Saturday, 9 March 2013
Another Woman 
Though Woody Allen is immortalized for his witty and acerbic comedy-dramas, and to a lesser extent for his lighter comedies, he also made a few austere, ultra-serious dramas inspired by works of his idol Ingmar Bergman. However, but for a few exceptions like Crimes & Misdemeanors and Interiors, they – most notably September and Another Woman – have been met with critical disdain, which is unfortunate methinks. The film begins with Marion Post (Gena Rowlands), a successful middle-aged New York professor of philosophy, taking sabbatical leave in order to write a book.
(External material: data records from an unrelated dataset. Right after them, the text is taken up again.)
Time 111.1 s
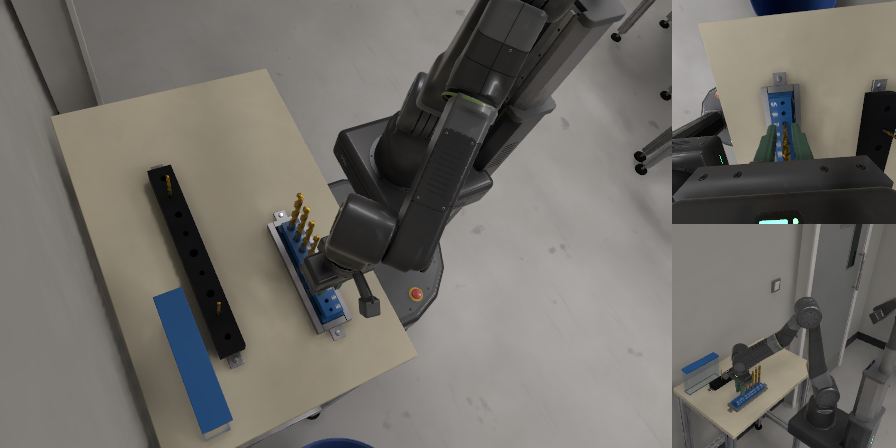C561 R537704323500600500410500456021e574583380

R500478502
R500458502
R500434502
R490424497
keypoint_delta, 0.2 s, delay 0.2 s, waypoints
She rents an apartment in order to do so in peace, but, thanks to thin walls, ends up eves-dropping to the sessions of a psychiatrist next door. The ones featuring a depressed and suicidal lady (Mia Farrow) particularly get her hooked – so much so that they make her revisit her own failures and disappointments, and a much delayed attempt at reconciling with them. She realizes that a number of those she considered as close actually despise her, that her seemingly loving husband (Ian Holm) has moved quite apart, and that she is continues to harbor feelings for the man (Gene Hackman) whose love she had turned down. What emerged, thus, was a disconcerting and disconsolate chronicle of personal and familial dysfunction beneath the veneer of success, happiness and stability among the upper class. The degree of psychoanalysis in regular conversations was tad distracting, but it was possible to overlook them in this otherwise brilliantly enacted film. The host of cinematic devices, though seemingly derivative, was put to potent use – particularly a vividly portrayed dream sequence featuring the various actors in Marion’s life.